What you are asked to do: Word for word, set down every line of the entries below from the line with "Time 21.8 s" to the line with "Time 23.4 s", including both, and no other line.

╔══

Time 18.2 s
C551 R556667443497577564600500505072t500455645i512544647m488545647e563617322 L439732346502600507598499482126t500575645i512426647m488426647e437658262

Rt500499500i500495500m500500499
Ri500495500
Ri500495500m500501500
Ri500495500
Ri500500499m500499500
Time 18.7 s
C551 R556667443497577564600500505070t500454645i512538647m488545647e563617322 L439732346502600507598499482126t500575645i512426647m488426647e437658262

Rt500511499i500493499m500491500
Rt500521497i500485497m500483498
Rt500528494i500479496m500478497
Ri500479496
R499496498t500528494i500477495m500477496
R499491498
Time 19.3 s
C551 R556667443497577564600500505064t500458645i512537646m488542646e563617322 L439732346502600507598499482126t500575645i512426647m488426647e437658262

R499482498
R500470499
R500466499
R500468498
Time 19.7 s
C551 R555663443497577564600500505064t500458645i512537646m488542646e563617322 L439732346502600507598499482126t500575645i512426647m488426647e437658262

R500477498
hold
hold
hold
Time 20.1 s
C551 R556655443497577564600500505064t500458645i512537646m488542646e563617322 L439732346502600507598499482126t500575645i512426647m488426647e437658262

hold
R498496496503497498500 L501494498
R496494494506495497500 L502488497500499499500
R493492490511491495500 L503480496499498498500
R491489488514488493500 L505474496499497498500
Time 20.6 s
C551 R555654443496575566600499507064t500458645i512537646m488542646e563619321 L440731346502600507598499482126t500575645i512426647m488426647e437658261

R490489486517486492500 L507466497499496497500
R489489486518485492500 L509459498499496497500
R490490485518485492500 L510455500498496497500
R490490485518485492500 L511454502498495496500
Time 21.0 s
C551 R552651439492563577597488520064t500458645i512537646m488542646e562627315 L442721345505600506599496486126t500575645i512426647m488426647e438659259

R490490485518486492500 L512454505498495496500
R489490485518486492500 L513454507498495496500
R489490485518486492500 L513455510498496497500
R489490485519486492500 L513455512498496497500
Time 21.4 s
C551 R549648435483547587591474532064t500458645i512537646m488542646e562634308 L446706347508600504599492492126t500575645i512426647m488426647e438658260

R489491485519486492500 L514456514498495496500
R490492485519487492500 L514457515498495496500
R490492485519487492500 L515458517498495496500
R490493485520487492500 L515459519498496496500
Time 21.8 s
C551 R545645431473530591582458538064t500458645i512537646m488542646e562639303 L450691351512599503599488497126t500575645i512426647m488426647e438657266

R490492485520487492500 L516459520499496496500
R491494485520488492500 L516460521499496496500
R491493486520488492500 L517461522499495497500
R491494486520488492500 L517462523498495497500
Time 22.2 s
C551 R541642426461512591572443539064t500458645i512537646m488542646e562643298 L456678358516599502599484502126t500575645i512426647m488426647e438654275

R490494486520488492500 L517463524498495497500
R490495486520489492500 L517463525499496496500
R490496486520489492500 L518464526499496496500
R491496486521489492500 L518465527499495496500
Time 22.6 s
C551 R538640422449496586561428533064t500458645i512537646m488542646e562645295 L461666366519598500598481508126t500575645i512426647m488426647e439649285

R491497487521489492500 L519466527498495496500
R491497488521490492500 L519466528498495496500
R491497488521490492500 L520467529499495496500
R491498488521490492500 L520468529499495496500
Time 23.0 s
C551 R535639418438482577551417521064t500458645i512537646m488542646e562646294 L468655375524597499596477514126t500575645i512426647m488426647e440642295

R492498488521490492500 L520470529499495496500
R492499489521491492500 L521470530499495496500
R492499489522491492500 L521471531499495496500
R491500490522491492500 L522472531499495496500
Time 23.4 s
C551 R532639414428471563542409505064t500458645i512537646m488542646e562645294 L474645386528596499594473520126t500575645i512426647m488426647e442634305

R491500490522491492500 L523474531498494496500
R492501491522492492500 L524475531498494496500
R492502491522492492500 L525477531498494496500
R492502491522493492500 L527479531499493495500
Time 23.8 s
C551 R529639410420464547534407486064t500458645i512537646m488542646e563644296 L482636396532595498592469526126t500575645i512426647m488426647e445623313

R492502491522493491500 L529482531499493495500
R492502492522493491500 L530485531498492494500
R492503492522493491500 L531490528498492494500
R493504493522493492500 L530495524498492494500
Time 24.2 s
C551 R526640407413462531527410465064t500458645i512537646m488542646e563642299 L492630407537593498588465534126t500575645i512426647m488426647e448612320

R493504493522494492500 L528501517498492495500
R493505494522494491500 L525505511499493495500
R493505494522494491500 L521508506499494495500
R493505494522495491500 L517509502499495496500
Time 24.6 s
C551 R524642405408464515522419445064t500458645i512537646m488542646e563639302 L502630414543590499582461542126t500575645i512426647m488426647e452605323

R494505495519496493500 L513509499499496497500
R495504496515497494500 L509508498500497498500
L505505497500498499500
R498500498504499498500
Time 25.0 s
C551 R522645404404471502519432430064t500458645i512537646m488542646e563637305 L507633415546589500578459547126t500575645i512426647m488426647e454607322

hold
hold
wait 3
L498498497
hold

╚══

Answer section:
Time 21.8 s
C551 R545645431473530591582458538064t500458645i512537646m488542646e562639303 L450691351512599503599488497126t500575645i512426647m488426647e438657266

R490492485520487492500 L516459520499496496500
R491494485520488492500 L516460521499496496500
R491493486520488492500 L517461522499495497500
R491494486520488492500 L517462523498495497500
Time 22.2 s
C551 R541642426461512591572443539064t500458645i512537646m488542646e562643298 L456678358516599502599484502126t500575645i512426647m488426647e438654275

R490494486520488492500 L517463524498495497500
R490495486520489492500 L517463525499496496500
R490496486520489492500 L518464526499496496500
R491496486521489492500 L518465527499495496500
Time 22.6 s
C551 R538640422449496586561428533064t500458645i512537646m488542646e562645295 L461666366519598500598481508126t500575645i512426647m488426647e439649285

R491497487521489492500 L519466527498495496500
R491497488521490492500 L519466528498495496500
R491497488521490492500 L520467529499495496500
R491498488521490492500 L520468529499495496500
Time 23.0 s
C551 R535639418438482577551417521064t500458645i512537646m488542646e562646294 L468655375524597499596477514126t500575645i512426647m488426647e440642295

R492498488521490492500 L520470529499495496500
R492499489521491492500 L521470530499495496500
R492499489522491492500 L521471531499495496500
R491500490522491492500 L522472531499495496500
Time 23.4 s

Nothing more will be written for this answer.